Yo quería recitarte mis poemas.
Los llevaba escondidos bajo la blusa de lino.
Tú llevabas los tuyos guardados
en una bandolera de pana marrón muy gastada.
Éramos jóvenes como niños.
Éramos tanto el uno como el otro sólo flores
en aquel venturoso momento de la tarde.
Pero nuestros pétalos sólo estaban enhebrados.
Al subir los doscientos siete altos escalones
de la torre campanario de nuestra catedral,
cantábamos y reíamos sin remisión alguna.
Yo me iba apropiando de tus pisadas
en una mínima excursión a las alturas.
Total, cincuenta y un metros no son nada.
Una parada entre las transparencias
y las delgadas luces que el atardecer dejaba,
nos regalaba la infinitud del Universo.
El Universo era tan nuestro como el amor.
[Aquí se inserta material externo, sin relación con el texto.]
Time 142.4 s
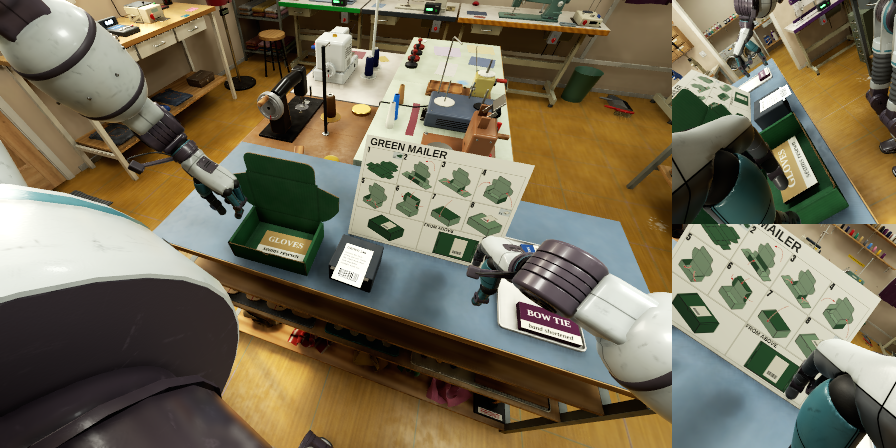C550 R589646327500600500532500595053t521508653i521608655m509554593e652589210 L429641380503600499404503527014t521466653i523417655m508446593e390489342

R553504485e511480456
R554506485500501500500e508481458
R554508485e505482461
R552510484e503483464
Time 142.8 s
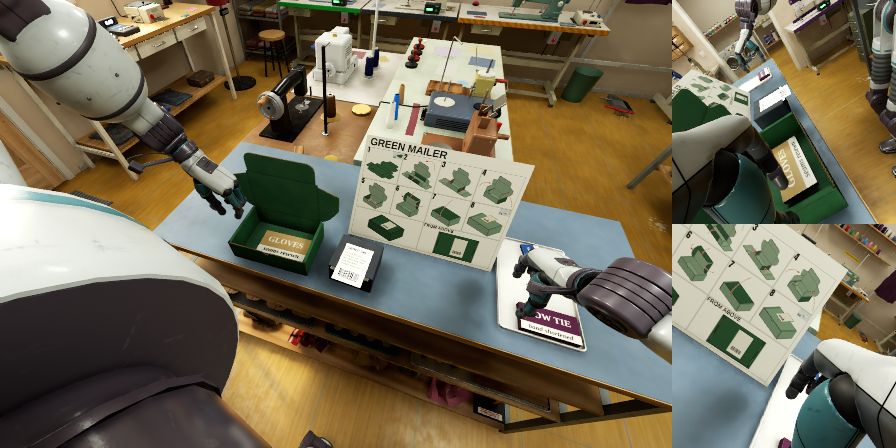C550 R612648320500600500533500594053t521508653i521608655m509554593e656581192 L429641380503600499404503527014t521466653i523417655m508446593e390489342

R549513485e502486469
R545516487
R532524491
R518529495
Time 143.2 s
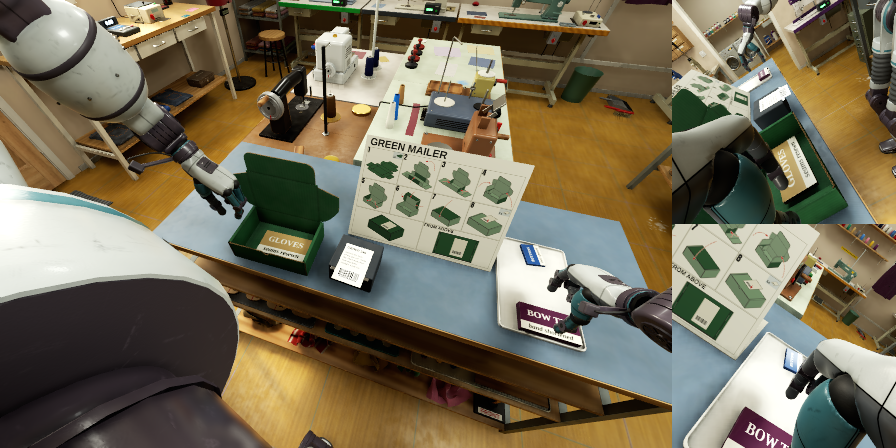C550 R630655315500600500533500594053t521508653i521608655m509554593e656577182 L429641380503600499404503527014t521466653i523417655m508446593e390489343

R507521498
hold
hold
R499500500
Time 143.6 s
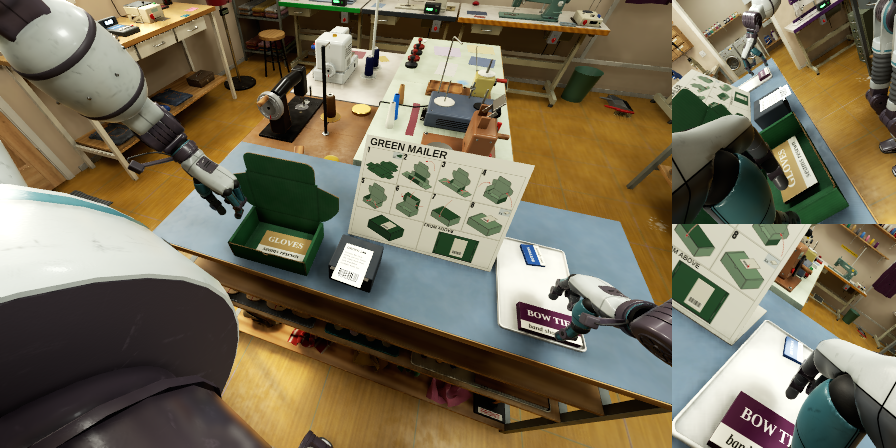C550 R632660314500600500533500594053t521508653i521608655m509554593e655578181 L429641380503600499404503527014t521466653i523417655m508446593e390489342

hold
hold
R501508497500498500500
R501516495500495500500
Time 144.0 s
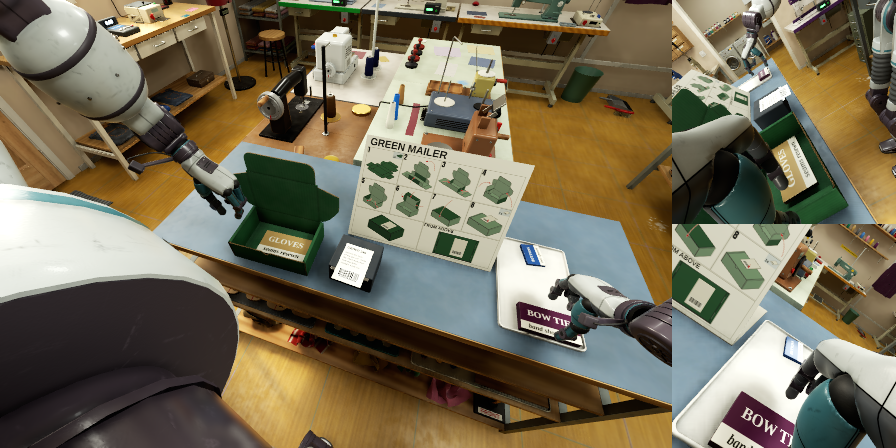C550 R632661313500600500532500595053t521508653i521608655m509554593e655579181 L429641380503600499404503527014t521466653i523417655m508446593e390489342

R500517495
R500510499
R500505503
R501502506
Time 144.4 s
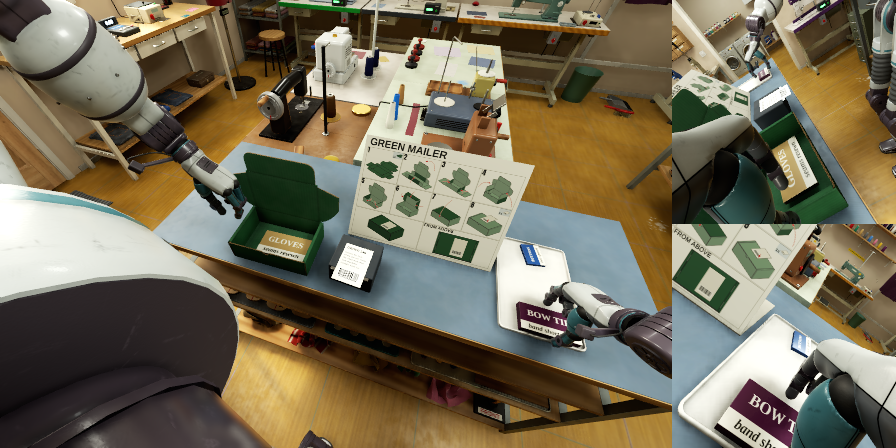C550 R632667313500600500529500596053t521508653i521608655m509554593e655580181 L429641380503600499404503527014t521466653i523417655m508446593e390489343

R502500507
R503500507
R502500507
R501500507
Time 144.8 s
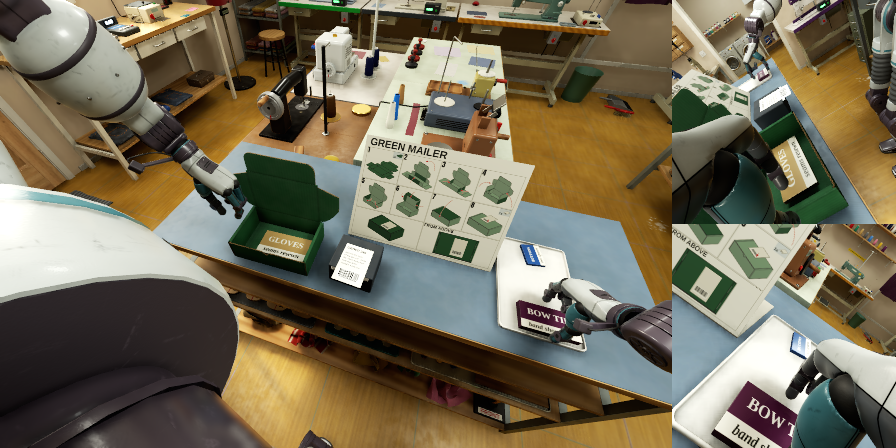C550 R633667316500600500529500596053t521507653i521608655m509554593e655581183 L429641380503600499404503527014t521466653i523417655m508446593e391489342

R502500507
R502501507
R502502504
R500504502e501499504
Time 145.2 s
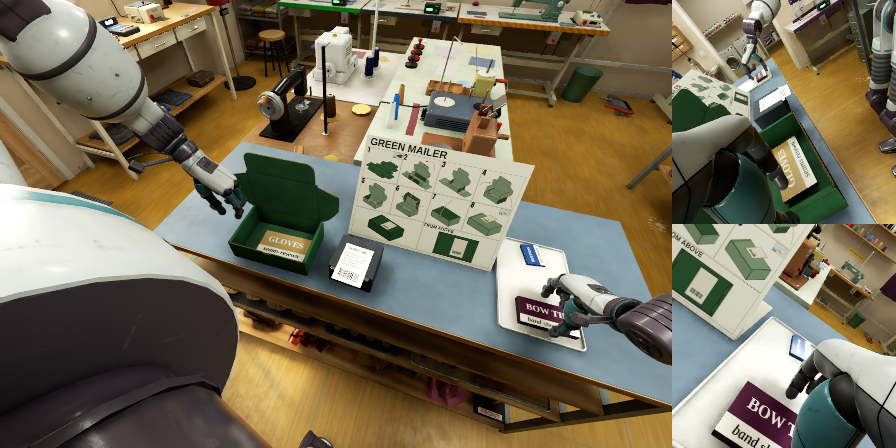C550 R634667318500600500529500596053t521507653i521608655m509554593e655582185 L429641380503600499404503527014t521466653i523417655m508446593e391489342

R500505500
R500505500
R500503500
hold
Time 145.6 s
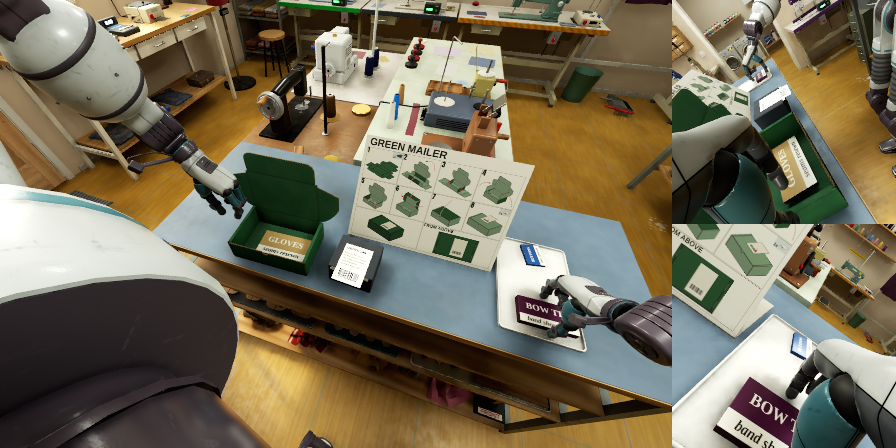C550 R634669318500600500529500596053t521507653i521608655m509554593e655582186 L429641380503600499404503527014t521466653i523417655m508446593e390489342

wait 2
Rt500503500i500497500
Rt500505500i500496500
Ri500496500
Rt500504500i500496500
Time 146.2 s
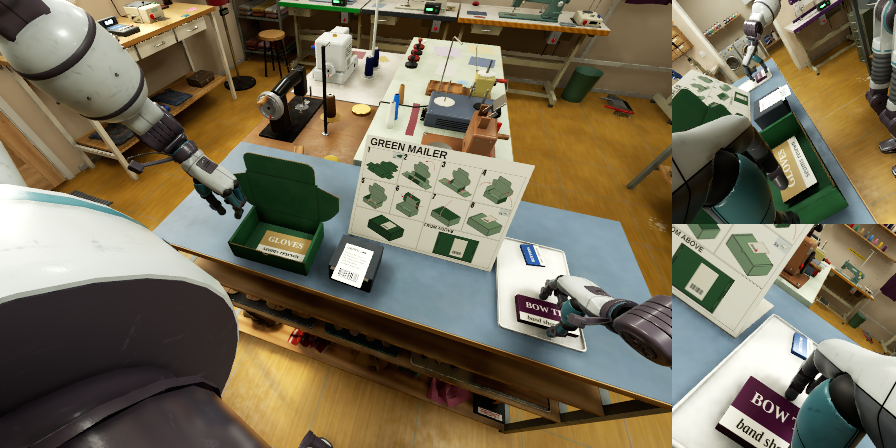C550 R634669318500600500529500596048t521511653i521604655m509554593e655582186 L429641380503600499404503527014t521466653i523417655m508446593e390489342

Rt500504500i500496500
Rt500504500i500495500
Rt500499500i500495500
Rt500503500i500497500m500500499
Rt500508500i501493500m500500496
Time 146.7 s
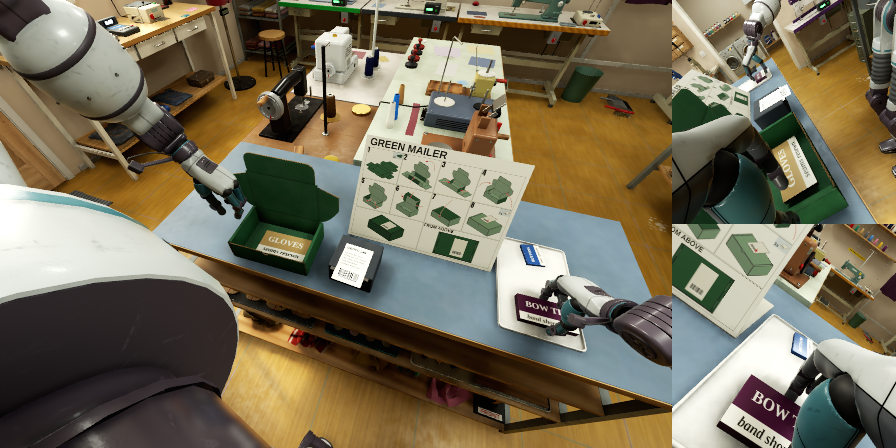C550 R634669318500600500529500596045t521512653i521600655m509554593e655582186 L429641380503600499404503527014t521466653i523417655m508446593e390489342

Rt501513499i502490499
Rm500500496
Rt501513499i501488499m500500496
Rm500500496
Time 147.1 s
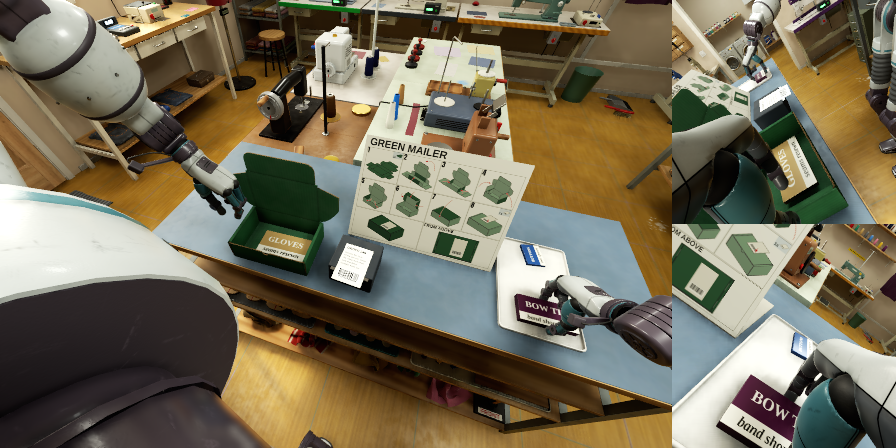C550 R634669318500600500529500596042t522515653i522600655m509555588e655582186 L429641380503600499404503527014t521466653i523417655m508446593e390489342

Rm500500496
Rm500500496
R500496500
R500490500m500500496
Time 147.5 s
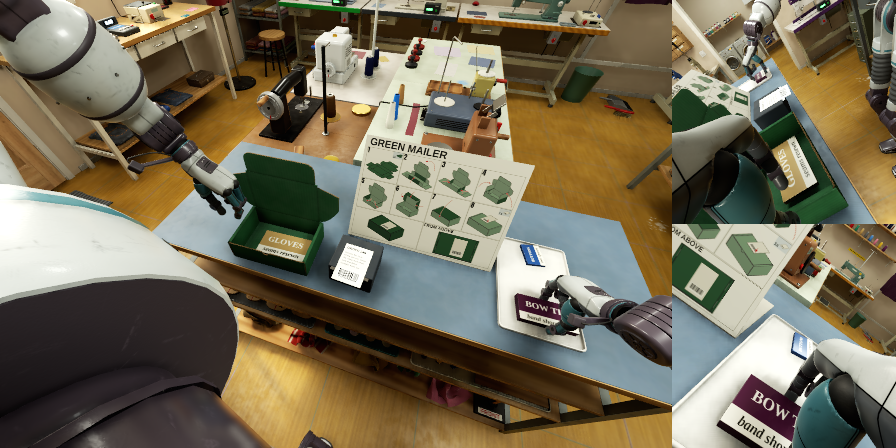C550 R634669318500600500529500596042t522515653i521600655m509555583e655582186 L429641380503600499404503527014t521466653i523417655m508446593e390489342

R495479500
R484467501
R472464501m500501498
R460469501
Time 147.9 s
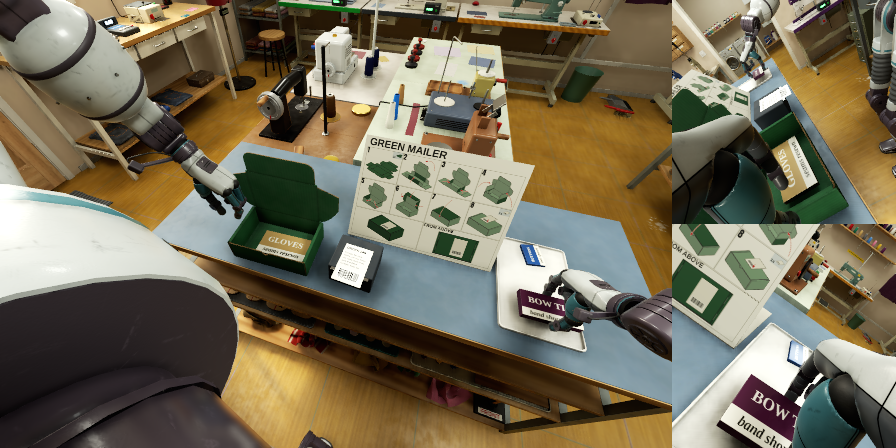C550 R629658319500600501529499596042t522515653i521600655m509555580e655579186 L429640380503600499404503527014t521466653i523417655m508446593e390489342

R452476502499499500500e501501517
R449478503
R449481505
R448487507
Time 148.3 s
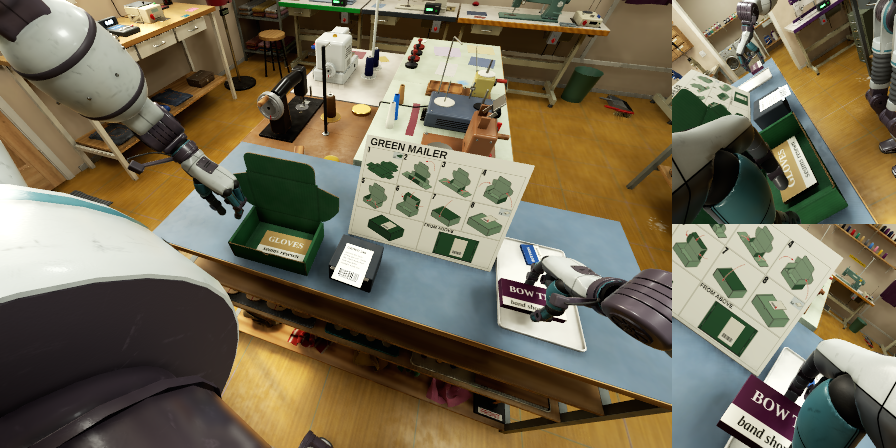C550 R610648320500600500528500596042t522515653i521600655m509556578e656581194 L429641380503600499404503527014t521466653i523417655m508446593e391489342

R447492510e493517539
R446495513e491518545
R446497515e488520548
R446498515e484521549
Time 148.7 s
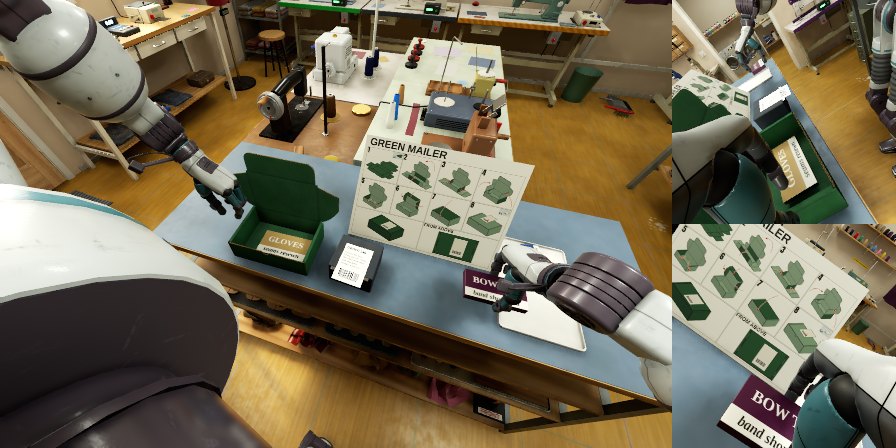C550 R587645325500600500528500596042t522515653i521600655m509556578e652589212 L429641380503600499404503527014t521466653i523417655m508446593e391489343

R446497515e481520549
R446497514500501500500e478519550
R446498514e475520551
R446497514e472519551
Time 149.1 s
Cuando llegamos al mirador,
que daba a la ciudad entera,
que daba al mar y a las montañas,
que daba al mundo,
que daba al cielo,
abriste la bandolera de pana marrón muy gastada.
Tus poemas eran fórmulas matemáticas
y esquemas de cómo construir un aeroplano.
Yo había dejado mis versos en el pecho,
bajo la blusa de lino,
sujetados con el poder del pensamiento,
cogidos todos con un alfiler sin punta.
Allí quedaron cada uno de ellos sin decirse.
No necesitaba mirto ni rosas.
No requería de cítara ninguna.
Tú entendías de la vida a tu manera:
lo hacías con tu cabeza previsora y organizada.
Me hablabas de las propiedades de los números complejos
y de la fórmula de Euler.
Yo imaginaba, conjeturaba, recordaba,
daba vueltas sobre un eje que me hacía vulnerable.
Me arrimaba a la realidad de una existencia
que comenzaba a ensancharse.
Pero ambos seguíamos siendo niños.
Fuimos niños durante mucho tiempo.
Fuimos flores durante muchas primaveras.
Y fuimos los amantes del mirador.
No mentíamos, pero nos equivocábamos.
Sin que pasara ni un instante
desde que el tiempo vino a provocarnos,
la angosta escalera nos devolvía a las calles.
Ideé una tijera de oro para recortar un poema
y te dije que la luna era una paloma.
Tú me hablaste de física cuántica.
Íbamos cogidos de la mano.
Cantábamos con entonaciones distintas.
Éramos niños.
Éramos flores.
No volvimos a subir la escalera de caracol
de la torre campanario de nuestra catedral.